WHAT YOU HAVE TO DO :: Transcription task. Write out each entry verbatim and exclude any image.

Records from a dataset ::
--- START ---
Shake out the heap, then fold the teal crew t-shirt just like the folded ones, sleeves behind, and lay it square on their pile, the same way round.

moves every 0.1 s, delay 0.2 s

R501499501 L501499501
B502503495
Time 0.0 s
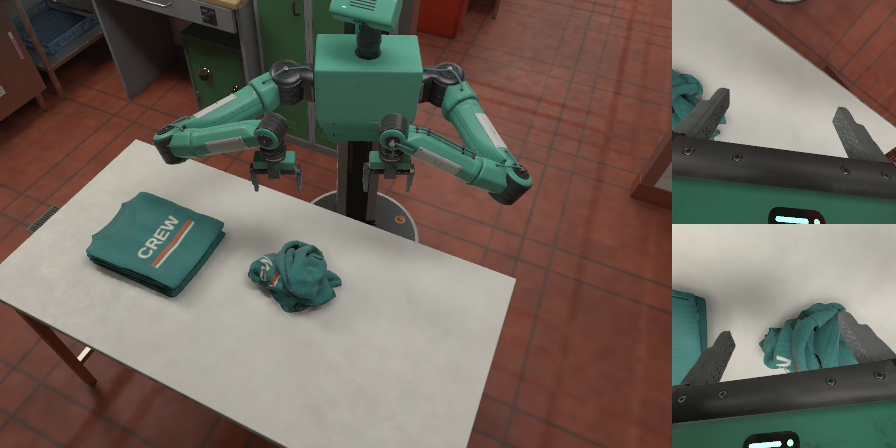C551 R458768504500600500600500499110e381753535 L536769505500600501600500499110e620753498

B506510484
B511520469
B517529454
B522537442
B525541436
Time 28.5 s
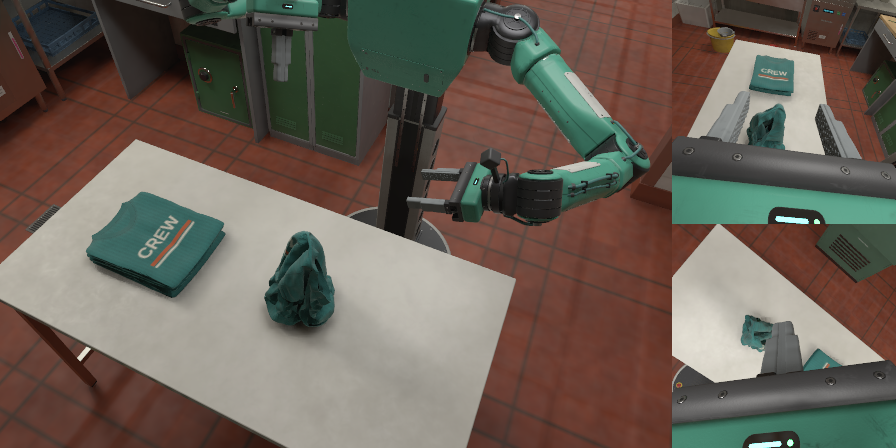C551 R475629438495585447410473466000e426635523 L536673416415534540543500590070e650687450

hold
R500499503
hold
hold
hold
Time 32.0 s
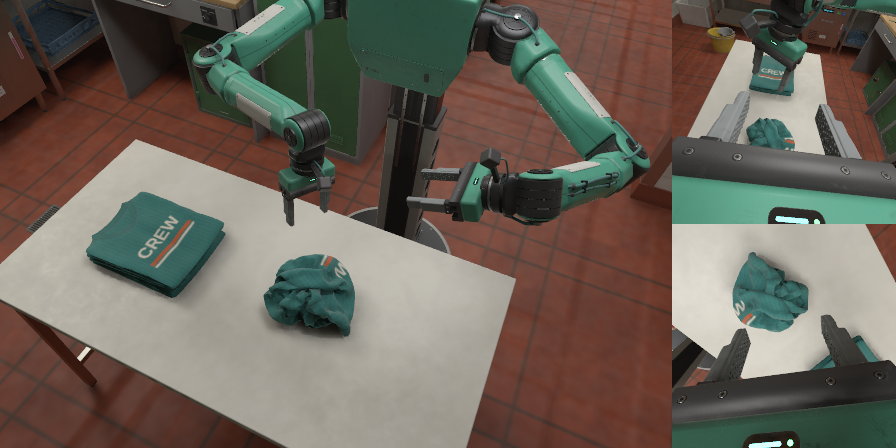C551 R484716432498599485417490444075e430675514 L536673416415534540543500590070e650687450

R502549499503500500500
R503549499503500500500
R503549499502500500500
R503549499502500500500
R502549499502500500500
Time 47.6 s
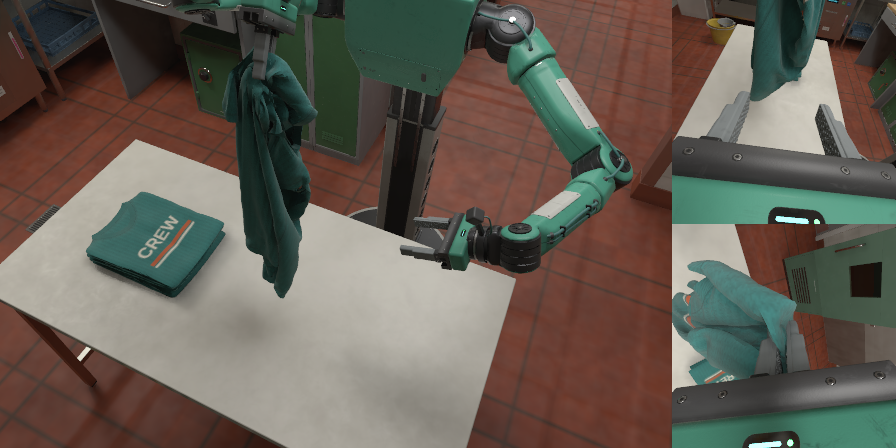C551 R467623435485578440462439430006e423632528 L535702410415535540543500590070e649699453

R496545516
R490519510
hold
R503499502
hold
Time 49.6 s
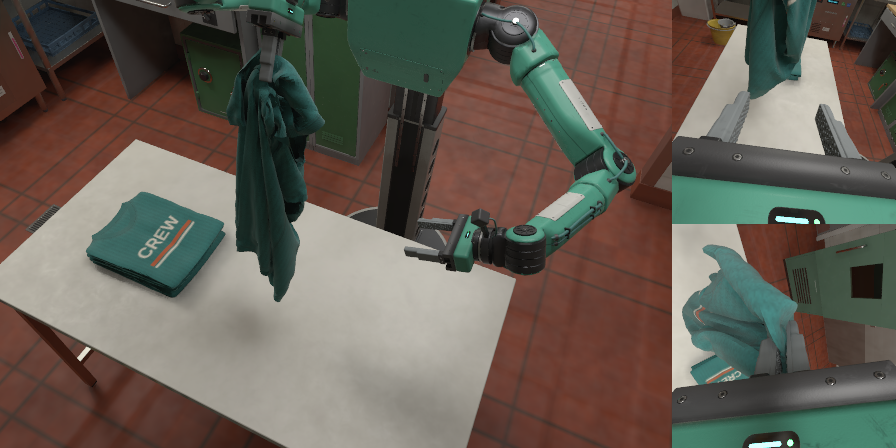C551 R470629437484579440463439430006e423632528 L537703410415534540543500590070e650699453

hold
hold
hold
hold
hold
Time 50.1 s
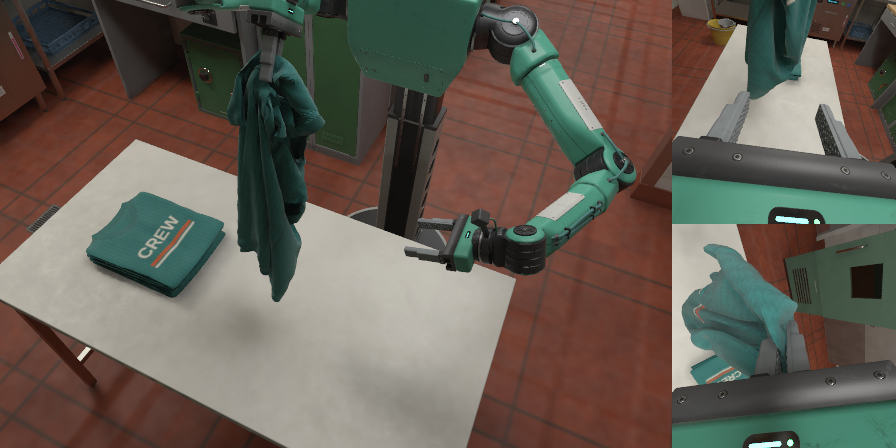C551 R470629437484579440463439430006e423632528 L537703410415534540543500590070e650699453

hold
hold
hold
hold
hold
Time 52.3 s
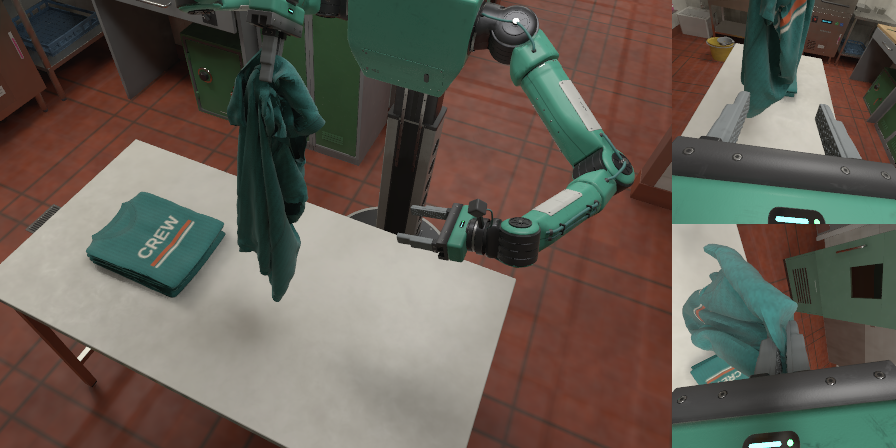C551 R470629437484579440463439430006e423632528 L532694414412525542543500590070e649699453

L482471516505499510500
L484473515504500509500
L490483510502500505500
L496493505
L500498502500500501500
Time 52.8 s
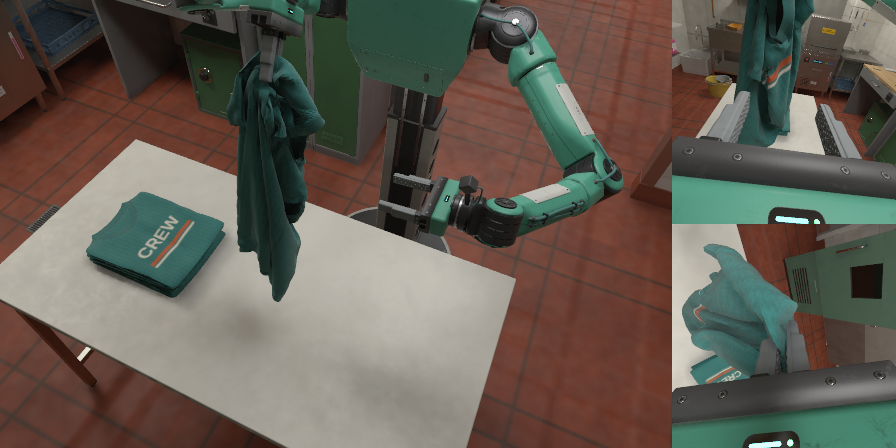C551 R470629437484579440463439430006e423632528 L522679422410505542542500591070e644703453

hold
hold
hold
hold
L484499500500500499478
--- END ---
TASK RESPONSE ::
Shake out the heap, then fold the teal crew t-shirt just like the folded ones, sleeves behind, and lay it square on their pile, the same way round.

moves every 0.1 s, delay 0.2 s

R501499501 L501499501
B502503495
Time 0.0 s
C551 R458768504500600500600500499110e381753535 L536769505500600501600500499110e620753498

B506510484
B511520469
B517529454
B522537442
B525541436
Time 28.5 s
C551 R475629438495585447410473466000e426635523 L536673416415534540543500590070e650687450

hold
R500499503
hold
hold
hold
Time 32.0 s
C551 R484716432498599485417490444075e430675514 L536673416415534540543500590070e650687450

R502549499503500500500
R503549499503500500500
R503549499502500500500
R503549499502500500500
R502549499502500500500
Time 47.6 s
C551 R467623435485578440462439430006e423632528 L535702410415535540543500590070e649699453

R496545516
R490519510
hold
R503499502
hold
Time 49.6 s
C551 R470629437484579440463439430006e423632528 L537703410415534540543500590070e650699453

hold
hold
hold
hold
hold
Time 50.1 s
C551 R470629437484579440463439430006e423632528 L537703410415534540543500590070e650699453

hold
hold
hold
hold
hold
Time 52.3 s
C551 R470629437484579440463439430006e423632528 L532694414412525542543500590070e649699453

L482471516505499510500
L484473515504500509500
L490483510502500505500
L496493505
L500498502500500501500
Time 52.8 s
C551 R470629437484579440463439430006e423632528 L522679422410505542542500591070e644703453

hold
hold
hold
hold
L484499500500500499478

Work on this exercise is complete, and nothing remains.